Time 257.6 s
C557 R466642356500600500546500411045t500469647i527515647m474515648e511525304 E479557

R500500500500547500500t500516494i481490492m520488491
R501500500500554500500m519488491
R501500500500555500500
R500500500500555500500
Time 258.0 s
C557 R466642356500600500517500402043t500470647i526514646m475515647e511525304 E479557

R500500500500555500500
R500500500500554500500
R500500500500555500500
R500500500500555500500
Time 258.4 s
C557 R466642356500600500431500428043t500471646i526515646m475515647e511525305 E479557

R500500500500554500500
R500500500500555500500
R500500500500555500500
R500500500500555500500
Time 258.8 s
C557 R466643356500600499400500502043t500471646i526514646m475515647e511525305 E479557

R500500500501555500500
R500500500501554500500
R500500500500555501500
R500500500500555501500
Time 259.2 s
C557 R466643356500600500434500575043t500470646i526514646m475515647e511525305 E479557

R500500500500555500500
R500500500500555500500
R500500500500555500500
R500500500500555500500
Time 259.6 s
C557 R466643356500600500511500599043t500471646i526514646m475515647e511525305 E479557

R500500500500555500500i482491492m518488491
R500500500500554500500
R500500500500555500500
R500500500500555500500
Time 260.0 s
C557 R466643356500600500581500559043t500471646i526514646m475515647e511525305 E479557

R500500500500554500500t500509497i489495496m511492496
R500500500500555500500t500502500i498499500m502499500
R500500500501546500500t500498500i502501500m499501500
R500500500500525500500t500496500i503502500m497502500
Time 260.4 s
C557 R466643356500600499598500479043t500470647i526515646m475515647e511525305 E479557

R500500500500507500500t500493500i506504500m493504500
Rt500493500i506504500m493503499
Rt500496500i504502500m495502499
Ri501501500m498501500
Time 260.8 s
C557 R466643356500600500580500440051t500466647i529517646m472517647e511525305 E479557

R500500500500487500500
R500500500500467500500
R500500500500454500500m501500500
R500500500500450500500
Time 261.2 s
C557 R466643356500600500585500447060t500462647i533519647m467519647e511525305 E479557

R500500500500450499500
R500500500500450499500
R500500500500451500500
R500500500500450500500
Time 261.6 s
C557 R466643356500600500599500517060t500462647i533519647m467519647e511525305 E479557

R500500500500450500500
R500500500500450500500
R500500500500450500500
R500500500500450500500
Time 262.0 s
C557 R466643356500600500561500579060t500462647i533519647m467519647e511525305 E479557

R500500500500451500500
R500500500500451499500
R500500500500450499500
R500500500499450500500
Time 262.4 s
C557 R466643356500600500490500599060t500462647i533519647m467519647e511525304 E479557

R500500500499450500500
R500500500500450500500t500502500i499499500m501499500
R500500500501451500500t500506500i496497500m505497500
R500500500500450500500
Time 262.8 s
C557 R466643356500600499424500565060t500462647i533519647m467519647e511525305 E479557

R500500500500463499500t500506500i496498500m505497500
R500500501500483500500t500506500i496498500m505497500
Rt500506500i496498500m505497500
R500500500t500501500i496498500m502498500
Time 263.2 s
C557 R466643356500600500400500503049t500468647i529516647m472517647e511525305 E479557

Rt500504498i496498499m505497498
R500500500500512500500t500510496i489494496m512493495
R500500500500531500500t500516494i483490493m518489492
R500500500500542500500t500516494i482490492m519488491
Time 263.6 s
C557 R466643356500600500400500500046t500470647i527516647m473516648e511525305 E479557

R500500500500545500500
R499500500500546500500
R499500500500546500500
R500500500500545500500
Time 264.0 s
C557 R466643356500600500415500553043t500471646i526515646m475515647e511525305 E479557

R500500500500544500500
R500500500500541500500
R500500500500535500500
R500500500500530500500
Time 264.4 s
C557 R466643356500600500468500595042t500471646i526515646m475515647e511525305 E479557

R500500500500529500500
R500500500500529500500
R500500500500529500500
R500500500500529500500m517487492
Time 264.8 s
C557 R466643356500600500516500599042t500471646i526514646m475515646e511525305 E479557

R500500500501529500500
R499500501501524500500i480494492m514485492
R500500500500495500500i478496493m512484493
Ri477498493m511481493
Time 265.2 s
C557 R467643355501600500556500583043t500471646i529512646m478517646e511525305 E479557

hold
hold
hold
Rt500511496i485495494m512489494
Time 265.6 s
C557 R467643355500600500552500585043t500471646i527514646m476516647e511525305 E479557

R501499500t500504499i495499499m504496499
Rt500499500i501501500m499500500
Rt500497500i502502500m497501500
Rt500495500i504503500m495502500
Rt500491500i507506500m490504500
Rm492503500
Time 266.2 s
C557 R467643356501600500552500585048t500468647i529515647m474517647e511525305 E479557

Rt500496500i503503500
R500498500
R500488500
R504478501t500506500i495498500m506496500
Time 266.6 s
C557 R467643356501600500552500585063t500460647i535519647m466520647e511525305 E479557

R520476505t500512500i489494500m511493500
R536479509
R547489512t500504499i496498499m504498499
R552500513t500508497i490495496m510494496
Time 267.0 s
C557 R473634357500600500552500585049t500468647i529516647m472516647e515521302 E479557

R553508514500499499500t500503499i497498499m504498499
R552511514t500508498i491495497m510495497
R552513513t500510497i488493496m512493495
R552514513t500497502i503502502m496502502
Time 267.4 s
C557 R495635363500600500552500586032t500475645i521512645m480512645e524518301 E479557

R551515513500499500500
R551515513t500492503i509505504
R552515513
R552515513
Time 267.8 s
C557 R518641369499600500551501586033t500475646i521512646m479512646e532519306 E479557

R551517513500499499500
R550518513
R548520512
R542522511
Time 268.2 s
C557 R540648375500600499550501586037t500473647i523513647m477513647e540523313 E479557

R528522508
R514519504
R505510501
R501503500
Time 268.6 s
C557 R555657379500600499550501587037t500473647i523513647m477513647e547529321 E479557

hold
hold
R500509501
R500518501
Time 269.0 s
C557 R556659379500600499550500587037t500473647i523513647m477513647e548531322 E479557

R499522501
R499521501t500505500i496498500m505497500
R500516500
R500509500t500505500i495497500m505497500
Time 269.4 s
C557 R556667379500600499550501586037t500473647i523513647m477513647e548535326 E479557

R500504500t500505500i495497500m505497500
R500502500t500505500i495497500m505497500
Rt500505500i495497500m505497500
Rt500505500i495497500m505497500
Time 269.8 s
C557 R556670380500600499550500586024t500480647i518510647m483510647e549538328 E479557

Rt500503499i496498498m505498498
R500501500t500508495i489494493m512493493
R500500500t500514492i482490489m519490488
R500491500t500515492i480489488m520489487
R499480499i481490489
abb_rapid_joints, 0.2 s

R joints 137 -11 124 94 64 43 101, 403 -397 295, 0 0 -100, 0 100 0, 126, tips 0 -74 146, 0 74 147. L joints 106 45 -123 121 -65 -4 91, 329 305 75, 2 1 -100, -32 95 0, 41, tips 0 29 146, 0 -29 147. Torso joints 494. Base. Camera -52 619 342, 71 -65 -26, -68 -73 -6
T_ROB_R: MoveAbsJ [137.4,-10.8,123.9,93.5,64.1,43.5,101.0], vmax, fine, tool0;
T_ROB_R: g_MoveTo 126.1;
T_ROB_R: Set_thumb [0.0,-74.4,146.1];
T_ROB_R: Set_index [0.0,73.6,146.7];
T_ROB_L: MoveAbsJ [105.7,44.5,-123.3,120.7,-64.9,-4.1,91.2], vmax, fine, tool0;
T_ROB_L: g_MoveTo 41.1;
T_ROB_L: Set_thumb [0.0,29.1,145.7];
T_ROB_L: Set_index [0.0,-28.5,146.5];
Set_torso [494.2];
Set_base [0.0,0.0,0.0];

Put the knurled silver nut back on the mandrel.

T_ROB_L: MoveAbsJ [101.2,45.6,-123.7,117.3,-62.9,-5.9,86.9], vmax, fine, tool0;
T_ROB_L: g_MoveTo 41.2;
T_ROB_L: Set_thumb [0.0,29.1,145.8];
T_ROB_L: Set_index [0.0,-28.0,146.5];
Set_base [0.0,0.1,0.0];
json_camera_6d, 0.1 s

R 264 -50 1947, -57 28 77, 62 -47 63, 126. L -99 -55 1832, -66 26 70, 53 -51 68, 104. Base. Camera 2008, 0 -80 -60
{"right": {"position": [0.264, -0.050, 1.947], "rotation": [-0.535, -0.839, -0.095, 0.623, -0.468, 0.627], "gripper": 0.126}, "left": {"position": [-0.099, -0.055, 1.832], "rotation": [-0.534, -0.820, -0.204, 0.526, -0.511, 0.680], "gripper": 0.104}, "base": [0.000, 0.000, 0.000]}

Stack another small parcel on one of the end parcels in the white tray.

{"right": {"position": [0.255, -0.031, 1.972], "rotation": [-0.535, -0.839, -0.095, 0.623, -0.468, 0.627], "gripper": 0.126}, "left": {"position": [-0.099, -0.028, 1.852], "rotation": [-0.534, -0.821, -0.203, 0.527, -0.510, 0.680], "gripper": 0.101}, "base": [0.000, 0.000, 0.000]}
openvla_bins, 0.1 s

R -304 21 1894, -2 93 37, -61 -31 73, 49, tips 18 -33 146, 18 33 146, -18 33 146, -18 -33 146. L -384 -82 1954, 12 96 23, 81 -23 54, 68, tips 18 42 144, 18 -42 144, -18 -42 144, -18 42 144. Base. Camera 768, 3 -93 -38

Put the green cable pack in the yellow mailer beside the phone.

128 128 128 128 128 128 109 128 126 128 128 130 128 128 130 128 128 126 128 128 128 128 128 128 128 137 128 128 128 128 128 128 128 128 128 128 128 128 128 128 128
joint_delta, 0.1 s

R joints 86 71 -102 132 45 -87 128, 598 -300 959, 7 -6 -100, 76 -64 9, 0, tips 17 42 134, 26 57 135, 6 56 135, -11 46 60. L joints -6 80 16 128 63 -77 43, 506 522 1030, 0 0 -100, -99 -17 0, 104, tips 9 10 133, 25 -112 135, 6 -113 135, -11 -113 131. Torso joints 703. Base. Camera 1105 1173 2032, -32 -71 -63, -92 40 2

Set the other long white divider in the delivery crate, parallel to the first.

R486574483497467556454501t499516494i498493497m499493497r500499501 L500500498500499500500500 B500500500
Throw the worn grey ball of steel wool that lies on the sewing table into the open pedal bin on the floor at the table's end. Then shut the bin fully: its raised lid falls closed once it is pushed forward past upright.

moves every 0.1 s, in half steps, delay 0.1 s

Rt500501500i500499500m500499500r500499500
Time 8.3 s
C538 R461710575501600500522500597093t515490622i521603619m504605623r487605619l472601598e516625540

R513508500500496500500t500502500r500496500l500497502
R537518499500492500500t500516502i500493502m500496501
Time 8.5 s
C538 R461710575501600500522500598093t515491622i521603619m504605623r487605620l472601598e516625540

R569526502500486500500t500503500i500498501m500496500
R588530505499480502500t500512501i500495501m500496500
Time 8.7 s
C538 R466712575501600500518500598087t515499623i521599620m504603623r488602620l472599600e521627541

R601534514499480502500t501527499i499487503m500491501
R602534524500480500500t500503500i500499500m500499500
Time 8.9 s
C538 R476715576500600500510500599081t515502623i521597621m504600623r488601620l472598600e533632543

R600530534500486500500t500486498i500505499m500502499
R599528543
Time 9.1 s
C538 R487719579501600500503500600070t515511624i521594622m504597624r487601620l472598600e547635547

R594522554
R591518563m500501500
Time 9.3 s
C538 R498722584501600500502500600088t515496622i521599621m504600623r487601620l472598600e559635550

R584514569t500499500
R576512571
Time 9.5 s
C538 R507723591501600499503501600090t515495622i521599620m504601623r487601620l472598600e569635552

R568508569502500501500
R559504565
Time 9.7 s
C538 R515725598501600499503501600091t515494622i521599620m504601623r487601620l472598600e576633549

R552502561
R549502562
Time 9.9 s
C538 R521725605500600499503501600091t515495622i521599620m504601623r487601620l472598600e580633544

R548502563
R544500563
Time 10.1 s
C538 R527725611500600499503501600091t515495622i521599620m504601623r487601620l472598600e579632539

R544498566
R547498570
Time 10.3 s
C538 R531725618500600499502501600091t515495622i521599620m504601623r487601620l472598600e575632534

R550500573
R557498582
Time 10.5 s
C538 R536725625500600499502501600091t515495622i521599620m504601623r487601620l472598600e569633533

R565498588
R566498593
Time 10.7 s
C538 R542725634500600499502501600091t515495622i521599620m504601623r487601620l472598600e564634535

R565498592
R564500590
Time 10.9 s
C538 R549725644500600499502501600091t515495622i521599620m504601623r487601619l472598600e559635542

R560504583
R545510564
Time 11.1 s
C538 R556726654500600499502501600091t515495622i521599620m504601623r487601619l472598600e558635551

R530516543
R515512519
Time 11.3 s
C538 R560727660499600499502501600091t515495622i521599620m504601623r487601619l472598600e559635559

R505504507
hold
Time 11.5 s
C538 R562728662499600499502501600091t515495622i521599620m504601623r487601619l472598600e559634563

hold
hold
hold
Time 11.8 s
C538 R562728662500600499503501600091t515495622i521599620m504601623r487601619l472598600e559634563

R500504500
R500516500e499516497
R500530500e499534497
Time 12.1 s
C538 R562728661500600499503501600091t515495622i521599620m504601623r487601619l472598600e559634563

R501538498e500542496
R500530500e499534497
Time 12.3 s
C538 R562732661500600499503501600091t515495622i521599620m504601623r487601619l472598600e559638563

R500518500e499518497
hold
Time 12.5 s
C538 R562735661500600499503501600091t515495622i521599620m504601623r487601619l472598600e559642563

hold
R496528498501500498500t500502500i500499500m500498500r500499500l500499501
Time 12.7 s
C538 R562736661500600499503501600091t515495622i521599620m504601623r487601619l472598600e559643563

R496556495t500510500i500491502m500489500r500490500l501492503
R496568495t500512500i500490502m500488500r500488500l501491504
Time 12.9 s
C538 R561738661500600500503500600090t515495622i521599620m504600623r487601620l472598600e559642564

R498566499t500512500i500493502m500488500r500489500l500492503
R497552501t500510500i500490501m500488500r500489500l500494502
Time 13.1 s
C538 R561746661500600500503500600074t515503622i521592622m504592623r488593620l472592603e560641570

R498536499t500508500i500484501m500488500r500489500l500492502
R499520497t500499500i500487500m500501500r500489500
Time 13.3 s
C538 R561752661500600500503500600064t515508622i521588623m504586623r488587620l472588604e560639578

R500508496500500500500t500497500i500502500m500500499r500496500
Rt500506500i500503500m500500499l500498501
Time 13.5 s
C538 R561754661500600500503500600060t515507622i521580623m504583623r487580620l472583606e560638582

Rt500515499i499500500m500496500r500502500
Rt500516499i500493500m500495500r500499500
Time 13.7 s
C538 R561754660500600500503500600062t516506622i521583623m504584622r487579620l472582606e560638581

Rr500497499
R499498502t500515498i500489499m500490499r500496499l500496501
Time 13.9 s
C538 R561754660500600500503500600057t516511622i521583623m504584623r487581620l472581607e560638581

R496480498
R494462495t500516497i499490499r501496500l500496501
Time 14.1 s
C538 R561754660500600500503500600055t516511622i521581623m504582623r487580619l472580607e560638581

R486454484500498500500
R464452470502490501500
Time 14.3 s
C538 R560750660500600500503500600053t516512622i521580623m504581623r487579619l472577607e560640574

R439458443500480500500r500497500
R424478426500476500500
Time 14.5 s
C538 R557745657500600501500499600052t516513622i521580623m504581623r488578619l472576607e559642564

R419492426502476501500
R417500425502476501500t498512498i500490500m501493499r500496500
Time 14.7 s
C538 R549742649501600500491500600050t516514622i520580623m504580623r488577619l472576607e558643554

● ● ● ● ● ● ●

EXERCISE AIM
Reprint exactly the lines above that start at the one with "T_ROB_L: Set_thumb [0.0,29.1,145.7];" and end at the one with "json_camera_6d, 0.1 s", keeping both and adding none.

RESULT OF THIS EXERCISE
T_ROB_L: Set_thumb [0.0,29.1,145.7];
T_ROB_L: Set_index [0.0,-28.5,146.5];
Set_torso [494.2];
Set_base [0.0,0.0,0.0];

Put the knurled silver nut back on the mandrel.

T_ROB_L: MoveAbsJ [101.2,45.6,-123.7,117.3,-62.9,-5.9,86.9], vmax, fine, tool0;
T_ROB_L: g_MoveTo 41.2;
T_ROB_L: Set_thumb [0.0,29.1,145.8];
T_ROB_L: Set_index [0.0,-28.0,146.5];
Set_base [0.0,0.1,0.0];
json_camera_6d, 0.1 s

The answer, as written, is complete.